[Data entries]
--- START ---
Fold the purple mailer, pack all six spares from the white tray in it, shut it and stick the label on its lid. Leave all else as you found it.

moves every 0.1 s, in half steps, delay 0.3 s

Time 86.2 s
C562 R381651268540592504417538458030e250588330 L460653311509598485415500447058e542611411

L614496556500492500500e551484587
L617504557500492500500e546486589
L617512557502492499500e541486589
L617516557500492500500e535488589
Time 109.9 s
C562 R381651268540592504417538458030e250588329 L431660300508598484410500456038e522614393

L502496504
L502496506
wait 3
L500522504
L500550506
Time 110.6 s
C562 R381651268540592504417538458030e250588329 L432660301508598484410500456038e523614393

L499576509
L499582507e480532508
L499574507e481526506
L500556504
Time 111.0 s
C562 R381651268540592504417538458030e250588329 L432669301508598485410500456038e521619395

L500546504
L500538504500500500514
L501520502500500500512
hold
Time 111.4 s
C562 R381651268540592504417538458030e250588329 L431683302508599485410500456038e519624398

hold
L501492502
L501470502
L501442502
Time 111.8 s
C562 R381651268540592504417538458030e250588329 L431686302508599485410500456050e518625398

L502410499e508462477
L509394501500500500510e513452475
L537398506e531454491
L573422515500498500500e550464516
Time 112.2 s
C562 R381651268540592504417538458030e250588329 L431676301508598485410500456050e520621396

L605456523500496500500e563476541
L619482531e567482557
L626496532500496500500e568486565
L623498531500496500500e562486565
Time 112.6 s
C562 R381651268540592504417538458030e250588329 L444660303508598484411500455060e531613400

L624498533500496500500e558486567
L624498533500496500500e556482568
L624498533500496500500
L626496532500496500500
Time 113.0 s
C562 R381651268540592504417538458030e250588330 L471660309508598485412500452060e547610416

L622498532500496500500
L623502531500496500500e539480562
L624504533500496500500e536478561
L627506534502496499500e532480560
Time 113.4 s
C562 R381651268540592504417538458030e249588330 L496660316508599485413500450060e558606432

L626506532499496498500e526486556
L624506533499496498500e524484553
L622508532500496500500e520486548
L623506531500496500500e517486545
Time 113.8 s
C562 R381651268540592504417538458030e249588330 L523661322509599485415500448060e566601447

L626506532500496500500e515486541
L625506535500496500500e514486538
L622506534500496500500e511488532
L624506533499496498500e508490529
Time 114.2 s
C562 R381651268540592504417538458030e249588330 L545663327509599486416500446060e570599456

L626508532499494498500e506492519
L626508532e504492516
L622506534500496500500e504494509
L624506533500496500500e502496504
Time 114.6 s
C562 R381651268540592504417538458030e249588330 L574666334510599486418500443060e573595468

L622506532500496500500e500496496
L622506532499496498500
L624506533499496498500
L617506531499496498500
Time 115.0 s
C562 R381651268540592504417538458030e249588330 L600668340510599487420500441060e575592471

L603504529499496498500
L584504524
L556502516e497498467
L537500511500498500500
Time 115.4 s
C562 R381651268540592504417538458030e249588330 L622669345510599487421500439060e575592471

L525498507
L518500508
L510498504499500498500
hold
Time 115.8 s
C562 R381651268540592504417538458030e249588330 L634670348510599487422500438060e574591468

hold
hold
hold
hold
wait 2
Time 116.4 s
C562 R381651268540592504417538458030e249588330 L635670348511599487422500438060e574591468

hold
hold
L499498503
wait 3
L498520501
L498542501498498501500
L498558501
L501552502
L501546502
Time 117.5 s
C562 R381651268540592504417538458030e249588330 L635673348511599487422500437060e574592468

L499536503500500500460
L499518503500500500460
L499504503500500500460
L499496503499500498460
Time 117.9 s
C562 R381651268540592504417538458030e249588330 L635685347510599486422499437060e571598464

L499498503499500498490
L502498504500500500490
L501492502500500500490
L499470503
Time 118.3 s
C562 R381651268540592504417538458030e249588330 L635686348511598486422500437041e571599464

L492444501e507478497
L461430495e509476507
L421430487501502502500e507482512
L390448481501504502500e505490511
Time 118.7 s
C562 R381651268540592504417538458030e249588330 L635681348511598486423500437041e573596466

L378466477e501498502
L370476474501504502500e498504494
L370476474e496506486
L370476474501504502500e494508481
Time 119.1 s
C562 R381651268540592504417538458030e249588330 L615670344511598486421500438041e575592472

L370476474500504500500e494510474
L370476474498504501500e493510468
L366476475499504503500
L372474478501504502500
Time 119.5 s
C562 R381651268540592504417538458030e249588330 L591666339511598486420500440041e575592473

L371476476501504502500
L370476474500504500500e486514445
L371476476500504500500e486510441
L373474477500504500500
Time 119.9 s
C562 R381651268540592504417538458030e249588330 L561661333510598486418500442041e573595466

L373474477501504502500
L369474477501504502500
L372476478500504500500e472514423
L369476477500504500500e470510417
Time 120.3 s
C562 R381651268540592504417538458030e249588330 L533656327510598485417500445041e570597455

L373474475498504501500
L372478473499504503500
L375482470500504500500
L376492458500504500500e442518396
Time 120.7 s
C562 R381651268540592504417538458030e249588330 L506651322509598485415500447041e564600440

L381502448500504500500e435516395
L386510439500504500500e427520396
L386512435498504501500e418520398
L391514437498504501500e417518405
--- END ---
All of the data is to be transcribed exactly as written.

Fold the purple mailer, pack all six spares from the white tray in it, shut it and stick the label on its lid. Leave all else as you found it.

moves every 0.1 s, in half steps, delay 0.3 s

Time 86.2 s
C562 R381651268540592504417538458030e250588330 L460653311509598485415500447058e542611411

L614496556500492500500e551484587
L617504557500492500500e546486589
L617512557502492499500e541486589
L617516557500492500500e535488589
Time 109.9 s
C562 R381651268540592504417538458030e250588329 L431660300508598484410500456038e522614393

L502496504
L502496506
wait 3
L500522504
L500550506
Time 110.6 s
C562 R381651268540592504417538458030e250588329 L432660301508598484410500456038e523614393

L499576509
L499582507e480532508
L499574507e481526506
L500556504
Time 111.0 s
C562 R381651268540592504417538458030e250588329 L432669301508598485410500456038e521619395

L500546504
L500538504500500500514
L501520502500500500512
hold
Time 111.4 s
C562 R381651268540592504417538458030e250588329 L431683302508599485410500456038e519624398

hold
L501492502
L501470502
L501442502
Time 111.8 s
C562 R381651268540592504417538458030e250588329 L431686302508599485410500456050e518625398

L502410499e508462477
L509394501500500500510e513452475
L537398506e531454491
L573422515500498500500e550464516
Time 112.2 s
C562 R381651268540592504417538458030e250588329 L431676301508598485410500456050e520621396

L605456523500496500500e563476541
L619482531e567482557
L626496532500496500500e568486565
L623498531500496500500e562486565
Time 112.6 s
C562 R381651268540592504417538458030e250588329 L444660303508598484411500455060e531613400

L624498533500496500500e558486567
L624498533500496500500e556482568
L624498533500496500500
L626496532500496500500
Time 113.0 s
C562 R381651268540592504417538458030e250588330 L471660309508598485412500452060e547610416

L622498532500496500500
L623502531500496500500e539480562
L624504533500496500500e536478561
L627506534502496499500e532480560
Time 113.4 s
C562 R381651268540592504417538458030e249588330 L496660316508599485413500450060e558606432

L626506532499496498500e526486556
L624506533499496498500e524484553
L622508532500496500500e520486548
L623506531500496500500e517486545
Time 113.8 s
C562 R381651268540592504417538458030e249588330 L523661322509599485415500448060e566601447

L626506532500496500500e515486541
L625506535500496500500e514486538
L622506534500496500500e511488532
L624506533499496498500e508490529
Time 114.2 s
C562 R381651268540592504417538458030e249588330 L545663327509599486416500446060e570599456

L626508532499494498500e506492519
L626508532e504492516
L622506534500496500500e504494509
L624506533500496500500e502496504
Time 114.6 s
C562 R381651268540592504417538458030e249588330 L574666334510599486418500443060e573595468

L622506532500496500500e500496496
L622506532499496498500
L624506533499496498500
L617506531499496498500
Time 115.0 s
C562 R381651268540592504417538458030e249588330 L600668340510599487420500441060e575592471

L603504529499496498500
L584504524
L556502516e497498467
L537500511500498500500
Time 115.4 s
C562 R381651268540592504417538458030e249588330 L622669345510599487421500439060e575592471

L525498507
L518500508
L510498504499500498500
hold
Time 115.8 s
C562 R381651268540592504417538458030e249588330 L634670348510599487422500438060e574591468

hold
hold
hold
hold
wait 2
Time 116.4 s
C562 R381651268540592504417538458030e249588330 L635670348511599487422500438060e574591468

hold
hold
L499498503
wait 3
L498520501
L498542501498498501500
L498558501
L501552502
L501546502
Time 117.5 s
C562 R381651268540592504417538458030e249588330 L635673348511599487422500437060e574592468

L499536503500500500460
L499518503500500500460
L499504503500500500460
L499496503499500498460
Time 117.9 s
C562 R381651268540592504417538458030e249588330 L635685347510599486422499437060e571598464

L499498503499500498490
L502498504500500500490
L501492502500500500490
L499470503
Time 118.3 s
C562 R381651268540592504417538458030e249588330 L635686348511598486422500437041e571599464

L492444501e507478497
L461430495e509476507
L421430487501502502500e507482512
L390448481501504502500e505490511
Time 118.7 s
C562 R381651268540592504417538458030e249588330 L635681348511598486423500437041e573596466

L378466477e501498502
L370476474501504502500e498504494
L370476474e496506486
L370476474501504502500e494508481
Time 119.1 s
C562 R381651268540592504417538458030e249588330 L615670344511598486421500438041e575592472

L370476474500504500500e494510474
L370476474498504501500e493510468
L366476475499504503500
L372474478501504502500
Time 119.5 s
C562 R381651268540592504417538458030e249588330 L591666339511598486420500440041e575592473

L371476476501504502500
L370476474500504500500e486514445
L371476476500504500500e486510441
L373474477500504500500
Time 119.9 s
C562 R381651268540592504417538458030e249588330 L561661333510598486418500442041e573595466

L373474477501504502500
L369474477501504502500
L372476478500504500500e472514423
L369476477500504500500e470510417
Time 120.3 s
C562 R381651268540592504417538458030e249588330 L533656327510598485417500445041e570597455

L373474475498504501500
L372478473499504503500
L375482470500504500500
L376492458500504500500e442518396
Time 120.7 s
C562 R381651268540592504417538458030e249588330 L506651322509598485415500447041e564600440

L381502448500504500500e435516395
L386510439500504500500e427520396
L386512435498504501500e418520398
L391514437498504501500e417518405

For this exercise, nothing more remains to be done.